Thank you for letting me speak and present these results to you. My name is Tim Spalding. I've been involved with Episurf really since early on, and undertaking this surgery. This is partly in Coventry, and then also down at the Cleveland Clinic London, where I'm now based as well. So the focus here is really on the clinical outcomes, and that's what I've been invited to present to you. You've heard that there is this treatment gap between the biological solutions at one end of the spectrum, and then the knee replacement at the other end of the spectrum. That leaves a large number of people who are in trouble with the knee, and we need this treatment option for those patients.
We know the Episealer then has these various options to treat from different sizes and different locations to cover specific lesions on the joint surface. I want to focus on the results that we've undertaken, and this is essentially a study cohort that we've had two year results published, and then now we have updated 5-year results. We have some larger cohort of patients from those surgeons who have been treating patients over the last five years or so, giving more data on the specific outcomes that we can expect. We'll just discuss at the end the reasons for success and maybe the indications where it's gone to now. There have been several publications over the years, the initial preclinical work and then the clinical results that have come out.
The focus here I want to talk about is this patient-specific multicenter study. That's 80 patients in a consecutive series from the surgeons that you can see on the right-hand side of the slide there. Those surgeons have put their patients into this study where we keep the comprehensive data and then can analyze that and look at the results. This paper took the 80 patients, and it's a prospective 24-month outcome study you can see here on that left. It takes the right size defects where biological repair is no longer indicated, but it's a single lesion. Patients that may have had two lesions treated are not included in this. The tibia has got to be good, and the alignment has to be good as well.
We kept the focus data on them pre-op, three, six, 12, 24 months post-op. The KOOS score, which is a specific score that collects questions about your patient outcome, and the visual analog score. These are the two main scores that we're using. That cohort then from 80 gets to 75. Two had revisions, so we don't have the outcome scores because this is mainly looking at the patient-reported outcomes scores. One declined to stay in the study, and two had incomplete data, so we couldn't include those. This wants to be the comprehensive data on the study cohort. Now, you can see then, 59% female, mean age 48, young 27-69. BMI, body mass index, at 28. We need to be careful about that in considering the indications.
Sixty-five percent have had previous treatment, and I think this is important because it reflects on the outcomes, who gets good results. Previous microfracture, failed cartilage repair treatments. Ten on the trochlear, the front part of the knee, and then the rest on the main weight-bearing part. Twenty-five were twin implants, and forty were the solo single implants. That's sixty-five on the condyles. The key results then, this is the different KOOS domains. Now, the knee outcome orthopedic arthritis score is then breaks it down into different domains by pain, symptoms, activity of daily living, then sport score, and quality of life. Over time then, there's different bars here from pre-op, 3 months, 12 months, and 24 months. We see the improvement in those scores, the different domains of the overall functional score improving over time.
This gives us that improvement and gives us a good overview of that recovery matched by the visual analog score, which we want to decrease. We want the KOOS to increase, but the visual analog score for pain, in other words, what pain have you got, to decrease pre-op, 3 months, 6 months, 12 months. That's maintained, showing a slight drop at the 24 months in that group. We've further taken that data and then tried to break it down by the implant type on the side, and the visual analog score by implant type on this right-hand side. This is trying to look at what the difference is, but we've only got a small number of patients here, and at this stage, they don't look to be different.

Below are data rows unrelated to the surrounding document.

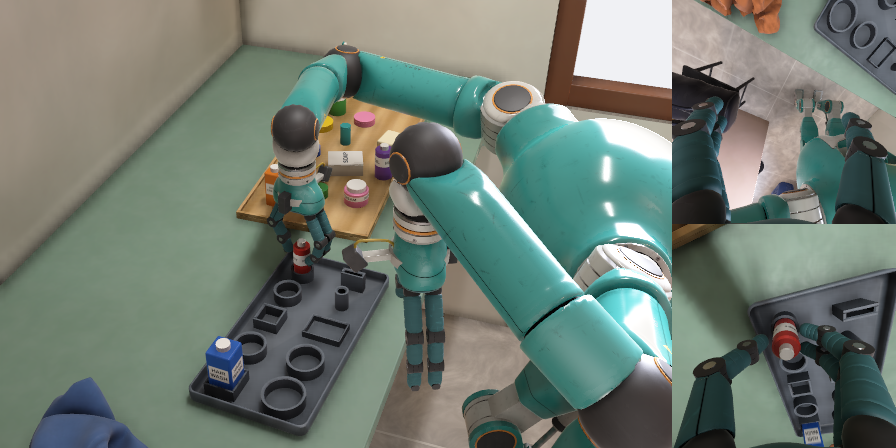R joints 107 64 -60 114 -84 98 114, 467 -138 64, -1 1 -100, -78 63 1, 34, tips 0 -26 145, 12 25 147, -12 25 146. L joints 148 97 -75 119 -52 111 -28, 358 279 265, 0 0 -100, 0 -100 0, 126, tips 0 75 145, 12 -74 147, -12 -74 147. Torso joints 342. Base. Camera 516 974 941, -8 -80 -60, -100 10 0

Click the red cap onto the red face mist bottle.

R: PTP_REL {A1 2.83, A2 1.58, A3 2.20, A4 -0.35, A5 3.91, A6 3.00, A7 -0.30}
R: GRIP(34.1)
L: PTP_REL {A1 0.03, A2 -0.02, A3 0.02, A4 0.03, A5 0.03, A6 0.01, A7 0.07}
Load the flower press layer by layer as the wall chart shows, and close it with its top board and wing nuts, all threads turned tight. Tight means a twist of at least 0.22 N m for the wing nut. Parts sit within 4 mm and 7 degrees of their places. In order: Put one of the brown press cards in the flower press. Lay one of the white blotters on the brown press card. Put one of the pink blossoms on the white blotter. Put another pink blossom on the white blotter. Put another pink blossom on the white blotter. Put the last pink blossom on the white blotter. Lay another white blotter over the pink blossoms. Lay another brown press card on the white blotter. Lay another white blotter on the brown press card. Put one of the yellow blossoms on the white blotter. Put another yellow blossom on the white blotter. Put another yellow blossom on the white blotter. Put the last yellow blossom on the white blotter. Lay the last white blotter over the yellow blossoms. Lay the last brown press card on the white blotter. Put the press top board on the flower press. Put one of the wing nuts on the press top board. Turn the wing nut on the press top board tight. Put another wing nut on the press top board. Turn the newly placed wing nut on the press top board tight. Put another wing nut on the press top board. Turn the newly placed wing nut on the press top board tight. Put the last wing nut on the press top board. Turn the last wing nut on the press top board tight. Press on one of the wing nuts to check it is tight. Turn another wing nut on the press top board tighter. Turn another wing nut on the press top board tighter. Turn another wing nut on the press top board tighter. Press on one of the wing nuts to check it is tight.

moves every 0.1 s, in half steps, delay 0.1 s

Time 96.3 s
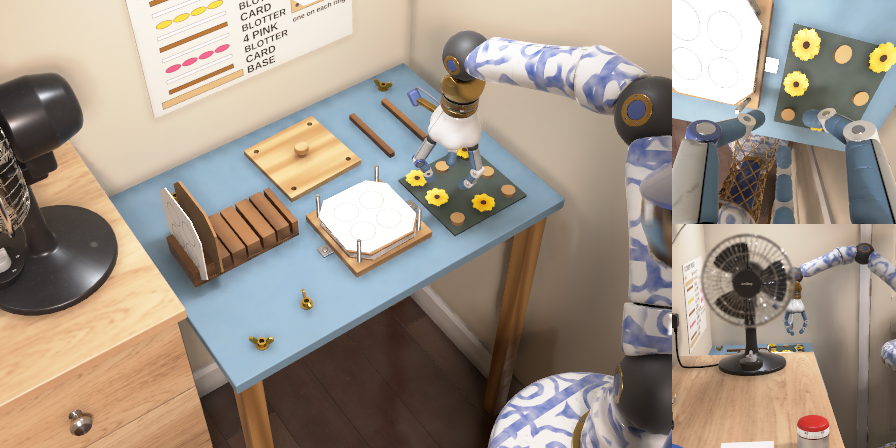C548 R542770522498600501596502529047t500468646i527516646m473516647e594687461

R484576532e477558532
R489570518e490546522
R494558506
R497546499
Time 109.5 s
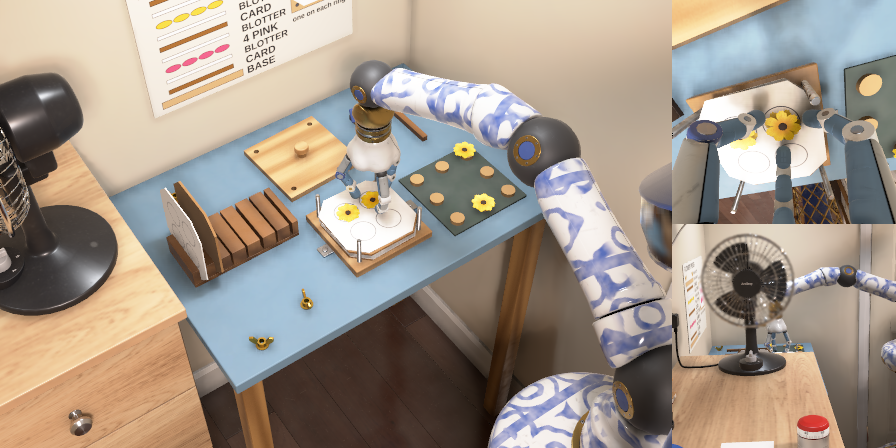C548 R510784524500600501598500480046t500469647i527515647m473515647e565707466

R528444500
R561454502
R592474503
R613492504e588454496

They may appear the green is a bit higher, which is the trochlea, but it's not a statistically significant difference. It's important that if we can try and understand which patients are doing well and which ones are not doing so well. This was analysis by whether they've had previous cartilage treatment, because that's very important to know if we can help those that have had previous surgery where it has failed. Now, it may appear at the moment that primary cases and prior cartilage surgery, but the range is so big, this does not reach any statistical significance, but it still seems good in those patients that have had previous cartilage repair.

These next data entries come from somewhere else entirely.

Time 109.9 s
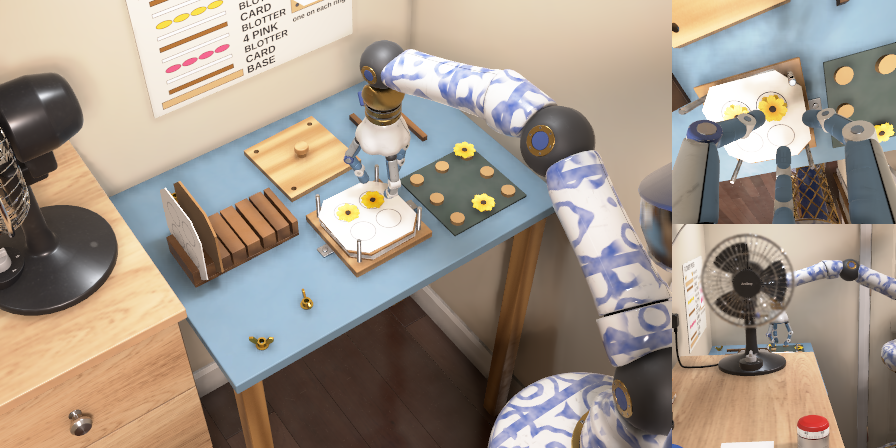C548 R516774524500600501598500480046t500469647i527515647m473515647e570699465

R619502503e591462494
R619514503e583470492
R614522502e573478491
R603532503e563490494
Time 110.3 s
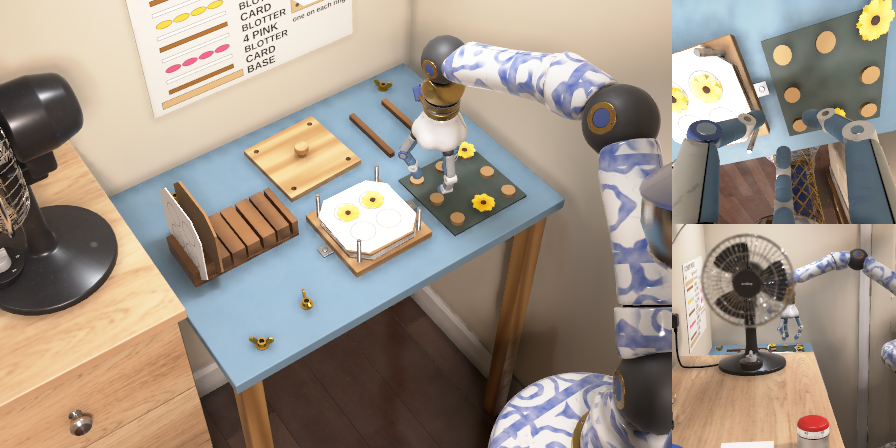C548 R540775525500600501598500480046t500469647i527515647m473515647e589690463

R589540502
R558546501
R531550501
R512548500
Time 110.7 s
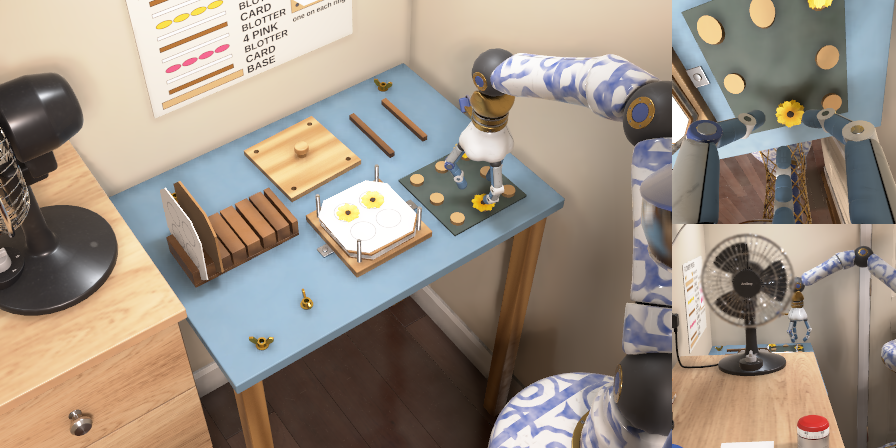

This is something, as the results go on, we need to be looking for. Additionally, in this group, we've had one that got an infection, had to be revised, the implant was removed outside of that 24-month window, and two had arthroscopy for treating ongoing pain, to help them, and one deep vein thrombosis. That is the 2-year results, consecutive series of where we have the 2-year results. Now we've extended out to 5 years in that same group, and we have the first 50 patients who are reaching this 5-year point. At the moment, we have the patient-reported data in 37. Seven we're still trying to collect and chase. One, the same one, withdrew consent, didn't want to stay in the study, and then we've now got four revisions and one had infection, as you heard in the last bit, that's been removed.
That's four revisions out of this group. Now extending that, KOOS score, again, a slightly different way of expressing it. We've got the same domains at the bottom, pain, symptoms, activities of daily living. Then the blue line pre-op and going up afterwards to the 24 months and the 60-month, five-year point. The scores, that functional scores reported by the patient, seem to be maintained out to this time. 3 months getting there, and then the rest it seems to stay the same. This is very reassuring to see those results at that point. This is a similar way of reflecting it. The pain scores going up and staying constant. Activities of daily living. We want a high score on the KOOS. Then the other way of looking at KOOS is to put the scores together as a total score.

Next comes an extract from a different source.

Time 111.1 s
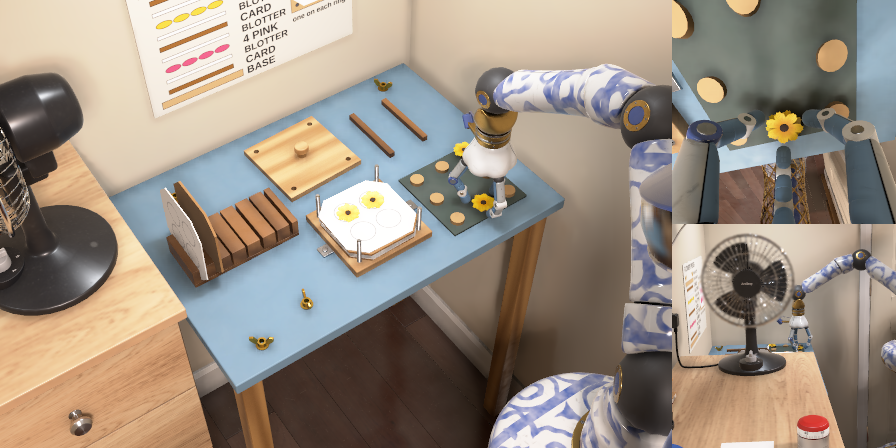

The way that's done is you take four of the domains. We actually take out the activities of daily living because that's got such a large number of questions, it rather drowns out the other changes. We have the mean of four of the domains, and then we can see the scores going up from pre-op and staying good out to 60 months. That's a good reflection of the outcomes and maintained over this time. That's also then reflective of the visual analog score for pain. When they get pain, that has come down and stayed down. Now, the subgroup analysis. Again, we're trying to look at whether something makes a difference.
Interestingly, the points from this is the twin implant, which is the larger one in orange, seems to show slightly better scores over the time for that KOOS-4, the aggregate score, compared to the solo. The worry is that if a lesion is too big, then it may not do so well with the implant. The second part on the right here is whether the trochlear or the end of the bone, the trochlear being the front of the bone where the kneecap articulates, whether that is worse or better. It seems on this early data that the trochlear is doing very well compared to the condyle. That's the message from this.
Next, analysis was by defect size, with the dotted blue line being the small lesions, and then orange moderate, and the purple bigger lesions. Again, the message from this is that the larger lesions are doing as well, if not better almost, than the smaller lesions, which is very reassuring because the worry is that too big an implant will do badly. That's gonna be reflected on this graph. Just visually looking at it, the small lesions seem to improve from bottom to top here. The medium-sized lesions improve and the larger lesions maybe improve as well, if not more. There's nine patients in this larger area group. It's the messages that large lesions seem to do well as small lesions.
Now the third bit of this results bit is looking at the overall results from this group. We've taken our surgeons and focused on the first lot of patients that were done. Meanwhile, we've continued doing operations, so now we've got from those six surgeon centers, we've got 186 who have got a minimum 12 months follow-up. This is rolled on, keeping data on other patients. You can see female and male numbers. Mean age, 48. Location, mostly on the medial femoral condyle, the main weight-bearing part, the lateral femoral condyle, the main, again, the weight-bearing part on the outer side of the knee. 17 trochlear and multiple lesions. This is creeping in, whereas before we take it out, where two lesions had been treated. We've now got 10 patients who had multiple lesions.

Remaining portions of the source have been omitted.